At this point I wonder if the depoliticization of cultural discourse, the criminalization of dissent, and the sublimation of the market that we are suffering today, operate as a temporary or strategic solution for a new era. I saw how the Cuban hip hop movement dissolved at the beginning of this century, while some of it drifted toward the contestatory rap embraced by the MSI. The strategy of those in power consisted of using reggaeton to shut down rap’s critical and anti-racist discourse. Then came an avalanche of criticism in Miami and Havana media against reggaeton that capitalized on its audiences and profits. Why did they use similar tactics of devaluing popular culture that involved Black protagonism? The answer reveals the complicity with which bureaucrats and political extremists on both shores manipulate the “popular” and the “racial,” turning said artists into subalterns and reproducers of other people’s agenda that excludes them. (I am not hiding the fact that these musicians sometimes publicly evade what they represent and even underestimate the extent to which race and identity defines their artistic work.)

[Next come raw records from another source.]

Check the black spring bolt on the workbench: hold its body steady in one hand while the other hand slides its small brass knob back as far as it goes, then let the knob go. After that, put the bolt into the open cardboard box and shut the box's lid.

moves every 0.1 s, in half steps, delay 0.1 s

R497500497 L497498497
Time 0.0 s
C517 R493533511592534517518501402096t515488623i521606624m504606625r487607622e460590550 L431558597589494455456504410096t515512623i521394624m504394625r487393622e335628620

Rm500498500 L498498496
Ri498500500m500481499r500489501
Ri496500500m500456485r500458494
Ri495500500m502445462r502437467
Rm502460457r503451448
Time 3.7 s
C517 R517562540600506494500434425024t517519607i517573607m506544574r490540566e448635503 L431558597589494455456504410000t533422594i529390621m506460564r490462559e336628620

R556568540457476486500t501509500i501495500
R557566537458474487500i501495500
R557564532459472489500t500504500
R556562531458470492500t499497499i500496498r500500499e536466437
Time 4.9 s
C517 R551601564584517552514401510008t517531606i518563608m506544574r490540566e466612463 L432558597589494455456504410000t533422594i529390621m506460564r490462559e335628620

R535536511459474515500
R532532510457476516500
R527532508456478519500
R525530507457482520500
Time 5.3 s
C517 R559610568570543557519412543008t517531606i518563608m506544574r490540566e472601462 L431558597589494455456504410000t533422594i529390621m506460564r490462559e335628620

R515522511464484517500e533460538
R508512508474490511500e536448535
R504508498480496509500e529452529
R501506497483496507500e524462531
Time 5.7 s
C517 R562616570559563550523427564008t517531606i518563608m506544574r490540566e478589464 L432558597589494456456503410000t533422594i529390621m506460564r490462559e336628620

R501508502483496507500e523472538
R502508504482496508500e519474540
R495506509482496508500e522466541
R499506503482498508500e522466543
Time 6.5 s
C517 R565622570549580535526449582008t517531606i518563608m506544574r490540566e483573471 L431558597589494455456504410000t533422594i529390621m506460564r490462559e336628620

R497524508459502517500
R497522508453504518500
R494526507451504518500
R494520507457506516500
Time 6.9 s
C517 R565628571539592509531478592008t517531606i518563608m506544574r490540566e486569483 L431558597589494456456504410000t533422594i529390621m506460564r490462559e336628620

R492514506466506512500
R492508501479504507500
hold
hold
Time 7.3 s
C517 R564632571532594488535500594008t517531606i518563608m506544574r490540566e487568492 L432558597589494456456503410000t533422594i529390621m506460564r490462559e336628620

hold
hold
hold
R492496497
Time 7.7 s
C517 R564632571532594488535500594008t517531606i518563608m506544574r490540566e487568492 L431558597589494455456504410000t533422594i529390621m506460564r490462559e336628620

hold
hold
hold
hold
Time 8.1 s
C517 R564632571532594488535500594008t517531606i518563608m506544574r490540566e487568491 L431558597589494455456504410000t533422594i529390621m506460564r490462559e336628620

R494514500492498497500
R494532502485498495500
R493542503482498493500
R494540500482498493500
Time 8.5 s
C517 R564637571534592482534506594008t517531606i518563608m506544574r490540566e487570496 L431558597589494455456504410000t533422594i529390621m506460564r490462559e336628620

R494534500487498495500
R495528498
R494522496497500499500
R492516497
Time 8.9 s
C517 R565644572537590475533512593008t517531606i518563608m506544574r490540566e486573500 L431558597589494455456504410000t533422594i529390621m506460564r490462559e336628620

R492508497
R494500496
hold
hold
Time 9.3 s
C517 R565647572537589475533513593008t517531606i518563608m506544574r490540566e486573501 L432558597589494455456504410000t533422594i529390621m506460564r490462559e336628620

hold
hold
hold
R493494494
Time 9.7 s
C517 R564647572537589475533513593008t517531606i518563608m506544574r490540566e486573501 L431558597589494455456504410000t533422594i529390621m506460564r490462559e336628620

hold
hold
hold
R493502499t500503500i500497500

The MSI addresses a legitimate issue in a political arena, despite the predictability of the end results, if we assess its fragility by the asymmetry of the forces that harass it in different political directions. Nevertheless, at the heart of the conflict, the MSI is demanding social justice and a reaffirmation of its cultural legitimacy, over which institutions needlessly haggled. Moreover, the MSI expresses a rage, derived from strong critical experiences and a history of rejections and real necessities, which is hardly channeled in an organized or pragmatic manner. Such rage taxes their bodies as their own discourse and defense, at the same that it converts them into hostages of the left-right, inside-outside, Cuba-United States divide. The awareness of that dichotomy defines the course of the confrontation. Without resolving this paradox, they will not be able to get out of this trap that squeezes them between the side that encourages their dissent and the one that closed the door in their face.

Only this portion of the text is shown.